Say that you have a pointer p for the following array:

    >>> a = (c_float * 3)(1, 2, 3)
    >>> bytes(a)
    b'\x00\x00\x80?\x00\x00\x00@\x00\x00@@'
    >>> p = POINTER(c_float)(a)

IMO, the most straight-forward way to get a bytes copy is to call string_at:

    >>> string_at(p, sizeof(p.contents) * 3)
    b'\x00\x00\x80?\x00\x00\x00@\x00\x00@@

In 3.x string_at uses the FFI machinery to call the following function:

    static PyObject *
    string_at(const char *ptr, int size)
    {
        if (size == -1)
            return PyBytes_FromStringAndSize(ptr, strlen(ptr));
        return PyBytes_FromStringAndSize(ptr, size);
    }

The first argument can be any type accepted by c_void_p.from_param, such as a ctypes pointer/array, str, bytes, or an integer address.

Alternatively, note that pointer instantiation is the same as setting the `contents` value, which accepts any ctypes data object.
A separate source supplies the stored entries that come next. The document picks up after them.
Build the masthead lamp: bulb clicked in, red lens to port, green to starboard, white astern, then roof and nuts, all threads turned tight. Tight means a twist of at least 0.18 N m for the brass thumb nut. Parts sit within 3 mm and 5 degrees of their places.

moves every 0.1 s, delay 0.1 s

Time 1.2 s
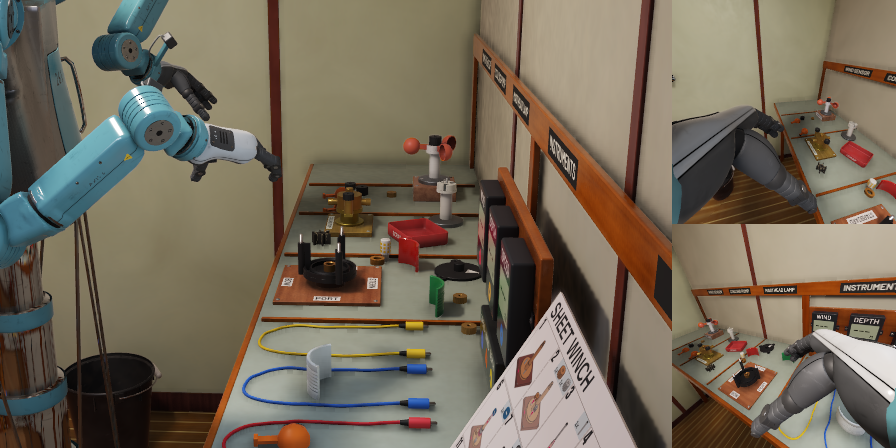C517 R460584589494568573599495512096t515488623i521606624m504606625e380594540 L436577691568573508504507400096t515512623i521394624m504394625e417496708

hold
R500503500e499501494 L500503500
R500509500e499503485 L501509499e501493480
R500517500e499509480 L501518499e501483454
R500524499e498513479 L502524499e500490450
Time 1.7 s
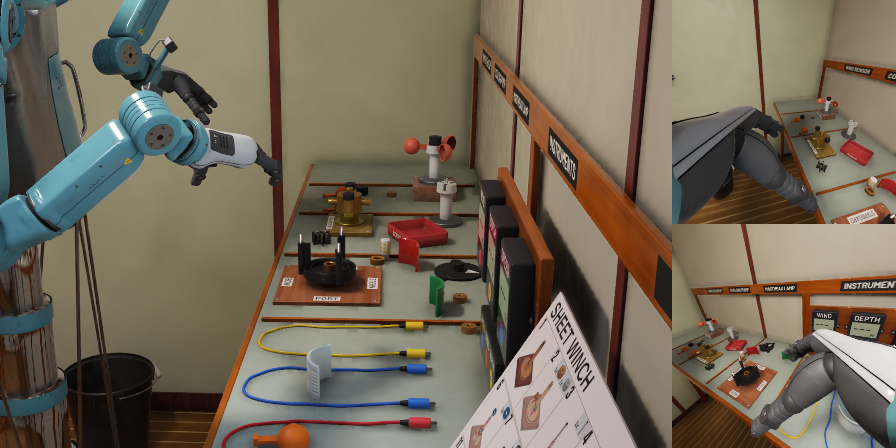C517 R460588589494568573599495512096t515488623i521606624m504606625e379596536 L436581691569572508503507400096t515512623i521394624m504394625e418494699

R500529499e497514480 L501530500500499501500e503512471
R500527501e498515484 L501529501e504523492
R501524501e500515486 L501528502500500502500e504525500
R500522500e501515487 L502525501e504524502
Here's the C code that implements this assignment:

    dst = (CDataObject *)value;
    *(void **)self->b_ptr = dst->b_ptr;

The b_ptr field points at the buffer of the ctypes data object. Thus you can cast p to a char pointer without even calling the cast() function, which avoids an FFI call:

    >>> bp = POINTER(c_char)(p.contents)

Slicing c_char and c_wchar pointers is special cased to return bytes and str, respectively. So you can slice bp to get bytes:

    >>> bp[:sizeof(p.contents) * 3]
    b'\x00\x00\x80?\x00\x00\x00@\x00\x00@@'
msg268032 - (view) Author: Memeplex (memeplex) Date: 2016-06-09 15:36
Thank you for the great tips, Eryk, somehow I overlooked string_at while reading the docs.

Now, given that the address parameter of string_at is pretty overloaded, wouldn't it be reasonable to overload from_address the same instead of introducing from_pointer? That is, everywhere an address is expected, an address-like ctypes object would be ok.
msg268034 - (view) Author: Memeplex (memeplex) Date: 2016-06-09 15:47
> The first argument can be any type accepted by c_void_p.from_param, such as a ctypes pointer/array, str, bytes, or an integer address.

Now I see why you suggested ptr.as_void in 26565. Both issues are very related. Some functions are overloaded in the sense they automatically call c_void_p.from_param on their arguments; other functions aren't. Uniformity would dictate to treat all functions expecting an address the same way. Anyway this would not cover all use cases for ptr.toaddress or ptr.as_void or whatever it gets called.
msg270057 - (view) Author: Memeplex (memeplex) Date: 2016-07-09 17:36
I have been happily using this helper function:

def c_array(*args):
    if type(args[1]) is int:
        ptr, size = args
        return (ptr._type_ * size).from_address(ct.addressof(ptr.contents))
    else:
        c_type, buf = args
        return (c_type * (len(buf) // ct.sizeof(c_type))).from_buffer_copy(buf)

For example:

c_array(ptr_obj, 10)

c_array(c_int, bytes_obj)
msg270063 - (view) Author: Eryk Sun (eryksun) * (Python triager) Date: 2016-07-09 19:40
If your goal is to get a bytes object, I don't see the point of creating an array. string_at is simpler and more efficient. 

If you really must create an array, note that simple pointers (c_void_p, c_char_p, c_wchar_p) need special handling. They don't have a `contents` attribute, and their _type_ is a string. 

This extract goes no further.